Our little boy passed all his assessments and screenings including his hearing screening and was circumcised. I was slightly concerned about his hearing just because I have hearing loss and even though we’ve always thought it was from meningitis, we never knew for sure because I didn’t have a newborn screening. It wasn’t offered in the 80s. His Apgar scores were almost a 10 (which they informed us no newborn ever come out with a 10). I was going with the flow on all his assessments and had secretly prepared for any abnormal outcomes.. 

The Homecoming
We arrived home for the first time as a family. I vividly remember pulling out of our neighborhood the night we left for the hospital and telling my husband, “this is the last time we leave the house as a couple with a dog.” And, here we are arriving with new life, a little human. Yet we had no idea what was ahead of us. We continued to take one day at a time. My parents made sure we had a good homecoming and had the outside of our house decorated with boy balloons and blue Hanukkah streamers. My mom couldn’t find any blue “it’s a boy” banners, so Hanukkah served the blue need. Happy Hanukkah to all our friends who are Jewish! We were all thrilled to be home. It was supposed to be a really cold day and ended up being a day full of sunshine and warmth. It was so nice, I was ready to get outside and walk. It didn’t take me long to realize why that nurse gave me a funny look and told me I could walk to the mailbox. 

Of course, as a new mom, I was paranoid
with everything about this carseat! 
The balloons and streamers...welcome home,





















I turned around shortly after this photo was taken,
realizing, a walk is not that simple or enjoyable as it once was 3 days postpartum.
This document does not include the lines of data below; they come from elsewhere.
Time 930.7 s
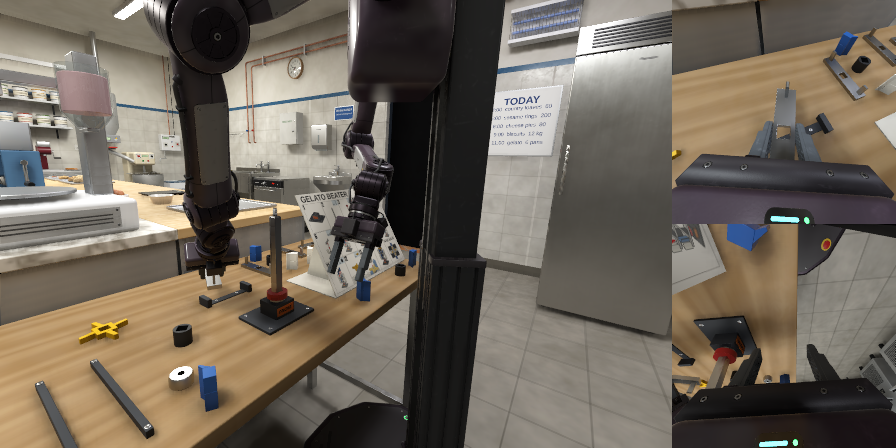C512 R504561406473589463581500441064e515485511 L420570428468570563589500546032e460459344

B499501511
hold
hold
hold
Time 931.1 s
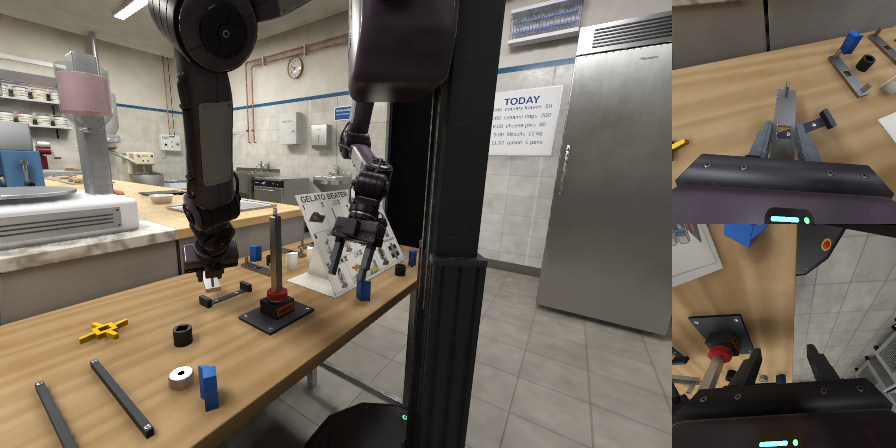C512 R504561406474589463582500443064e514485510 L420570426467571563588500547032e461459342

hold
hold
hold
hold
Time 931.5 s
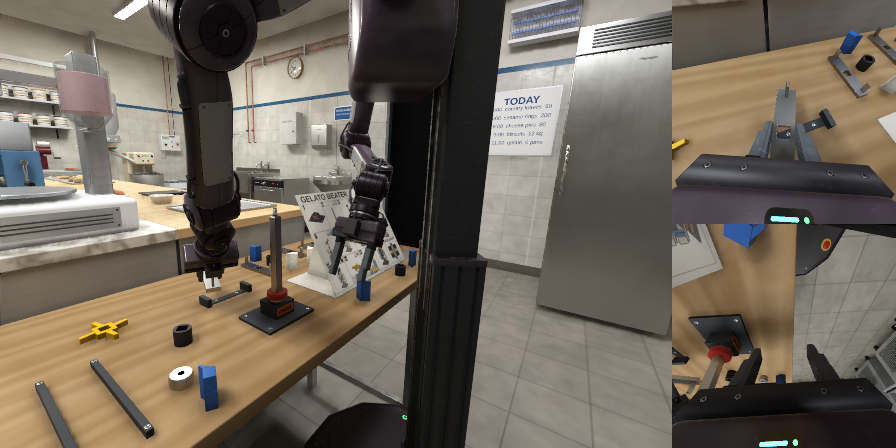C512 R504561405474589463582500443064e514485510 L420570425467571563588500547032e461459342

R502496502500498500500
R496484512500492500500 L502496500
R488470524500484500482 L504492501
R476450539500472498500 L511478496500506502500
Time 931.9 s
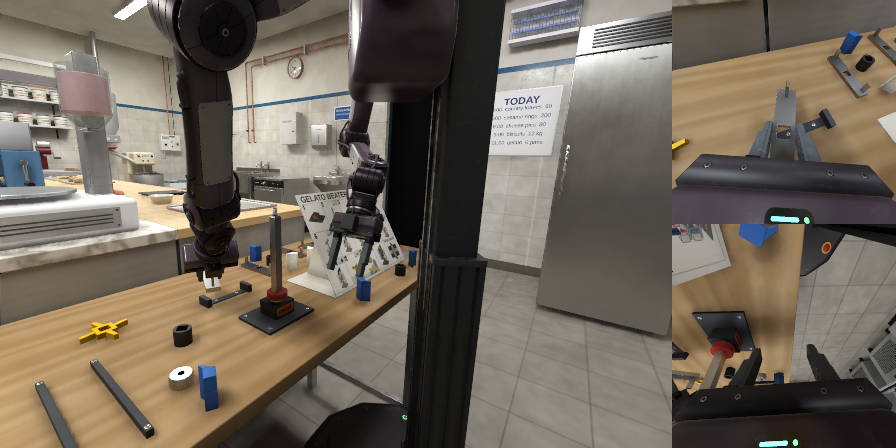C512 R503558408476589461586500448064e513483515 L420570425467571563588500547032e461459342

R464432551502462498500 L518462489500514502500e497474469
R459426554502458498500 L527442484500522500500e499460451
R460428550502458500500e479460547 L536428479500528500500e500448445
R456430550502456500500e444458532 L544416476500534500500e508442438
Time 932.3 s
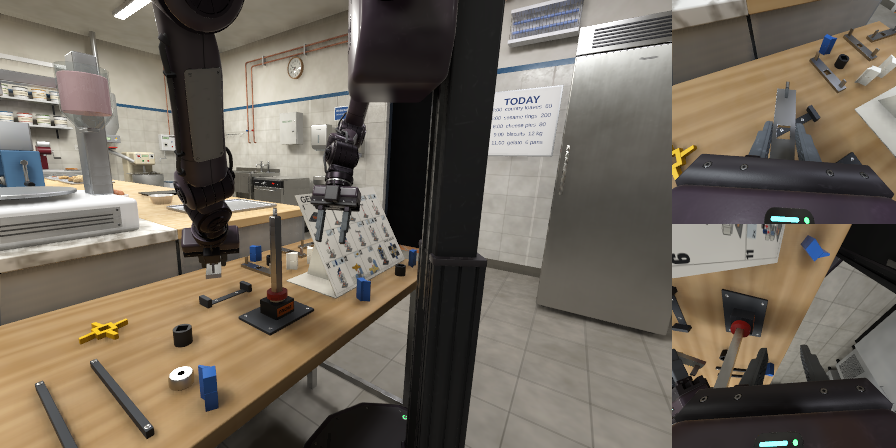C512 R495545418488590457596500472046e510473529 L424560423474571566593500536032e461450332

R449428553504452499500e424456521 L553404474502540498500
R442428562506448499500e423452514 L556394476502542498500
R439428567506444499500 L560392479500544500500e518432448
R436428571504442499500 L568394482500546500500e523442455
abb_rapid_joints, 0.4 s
I was excited to be home with my family and spend time with my parents. My mom continued to cook some incredible and big meals for us before they left the next day. My mother-n-law even baked her dangerous goodies and prepped a meal for us. We had enough to last us through the week before my mom returned the following weekend. My mom took care of so much within the first day and half before they left (cooking, cleaning, laundry, hold baby, drive me around for errands, etc). I think she was slightly worried about leaving us for an entire week alone, but at the same time, felt comfort knowing how my husband takes very good care of me. 

I don’t think I was prepared for the continued recovery at home plus the work of motherhood ahead. 

Our first night home as a family and my mom's yummy cooking.